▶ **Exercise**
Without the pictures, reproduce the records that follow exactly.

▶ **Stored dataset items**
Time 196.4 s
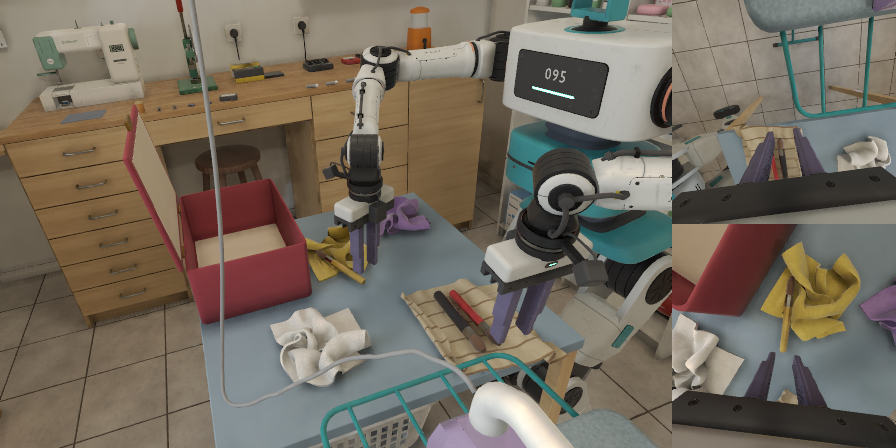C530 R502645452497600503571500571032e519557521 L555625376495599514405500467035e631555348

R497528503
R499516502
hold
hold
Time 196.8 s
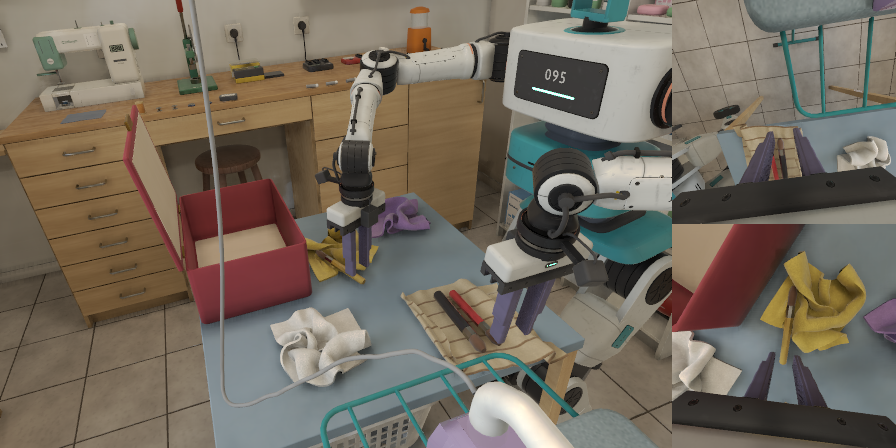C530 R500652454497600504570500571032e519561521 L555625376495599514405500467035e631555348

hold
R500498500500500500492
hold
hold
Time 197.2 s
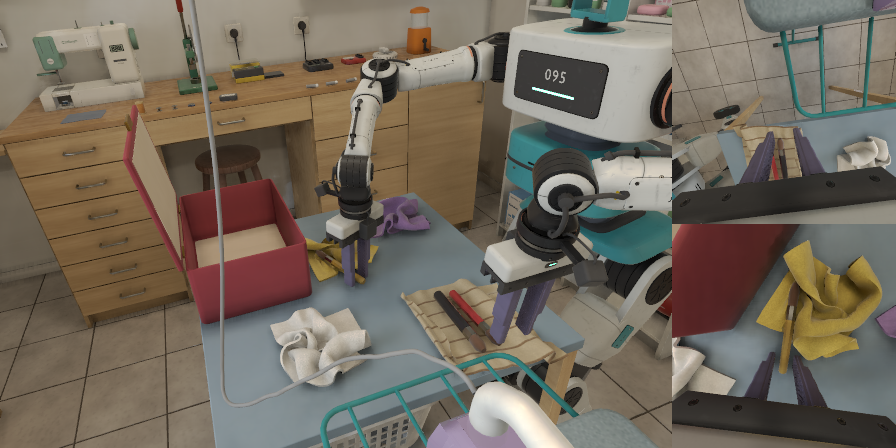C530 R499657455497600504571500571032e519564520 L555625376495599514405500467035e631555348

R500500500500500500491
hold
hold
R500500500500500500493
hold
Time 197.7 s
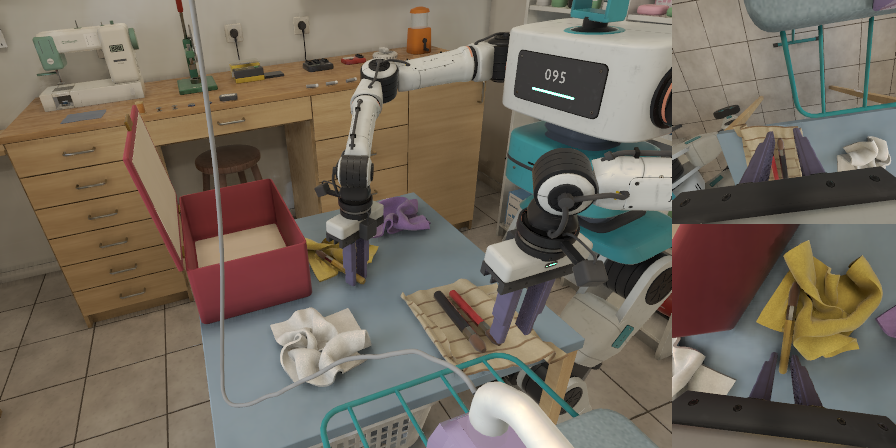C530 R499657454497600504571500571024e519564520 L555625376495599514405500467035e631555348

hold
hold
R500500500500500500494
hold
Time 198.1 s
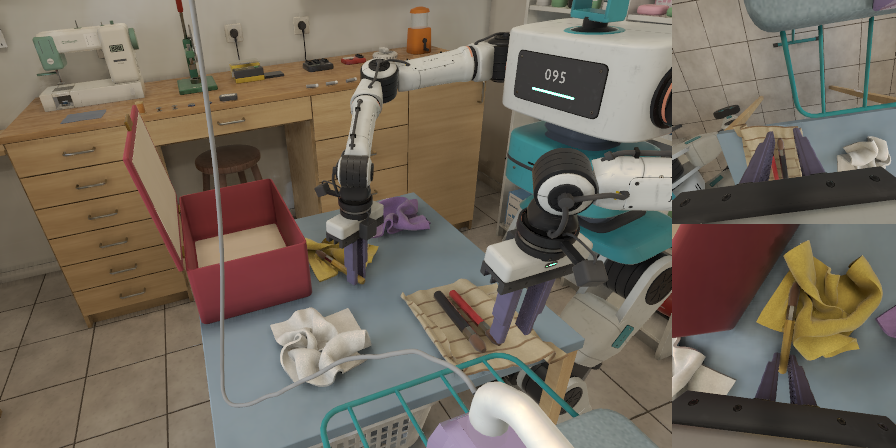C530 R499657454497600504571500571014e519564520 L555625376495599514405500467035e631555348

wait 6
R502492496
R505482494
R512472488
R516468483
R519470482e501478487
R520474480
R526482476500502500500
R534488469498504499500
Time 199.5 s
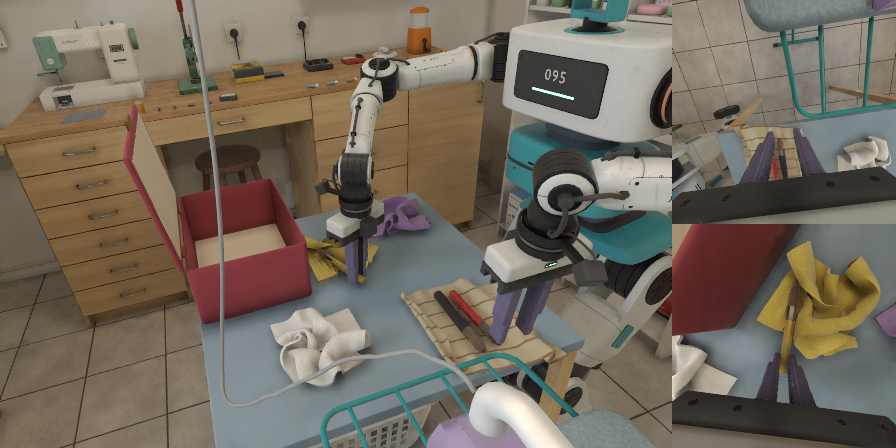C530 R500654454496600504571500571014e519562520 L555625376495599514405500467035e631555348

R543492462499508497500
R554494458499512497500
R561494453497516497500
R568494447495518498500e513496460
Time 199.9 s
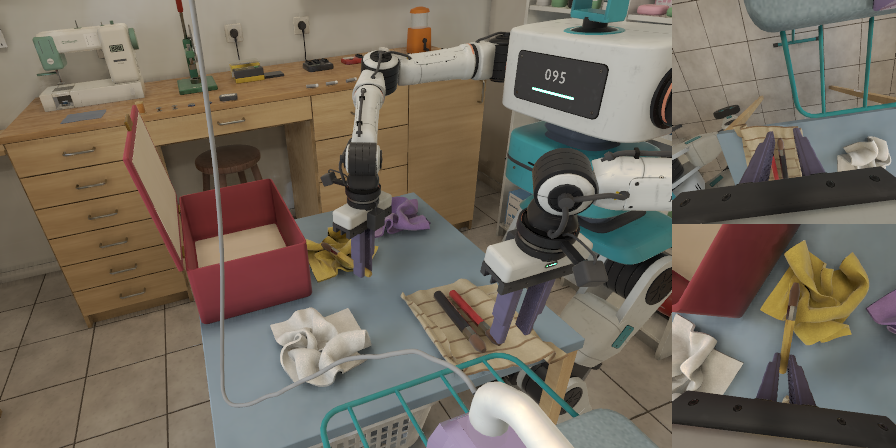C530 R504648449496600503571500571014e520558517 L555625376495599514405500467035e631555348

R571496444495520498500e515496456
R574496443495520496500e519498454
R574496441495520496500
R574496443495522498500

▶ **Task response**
Time 196.4 s
C530 R502645452497600503571500571032e519557521 L555625376495599514405500467035e631555348

R497528503
R499516502
hold
hold
Time 196.8 s
C530 R500652454497600504570500571032e519561521 L555625376495599514405500467035e631555348

hold
R500498500500500500492
hold
hold
Time 197.2 s
C530 R499657455497600504571500571032e519564520 L555625376495599514405500467035e631555348

R500500500500500500491
hold
hold
R500500500500500500493
hold
Time 197.7 s
C530 R499657454497600504571500571024e519564520 L555625376495599514405500467035e631555348

hold
hold
R500500500500500500494
hold
Time 198.1 s
C530 R499657454497600504571500571014e519564520 L555625376495599514405500467035e631555348

wait 6
R502492496
R505482494
R512472488
R516468483
R519470482e501478487
R520474480
R526482476500502500500
R534488469498504499500
Time 199.5 s
C530 R500654454496600504571500571014e519562520 L555625376495599514405500467035e631555348

R543492462499508497500
R554494458499512497500
R561494453497516497500
R568494447495518498500e513496460
Time 199.9 s
C530 R504648449496600503571500571014e520558517 L555625376495599514405500467035e631555348

R571496444495520498500e515496456
R574496443495520496500e519498454
R574496441495520496500
R574496443495522498500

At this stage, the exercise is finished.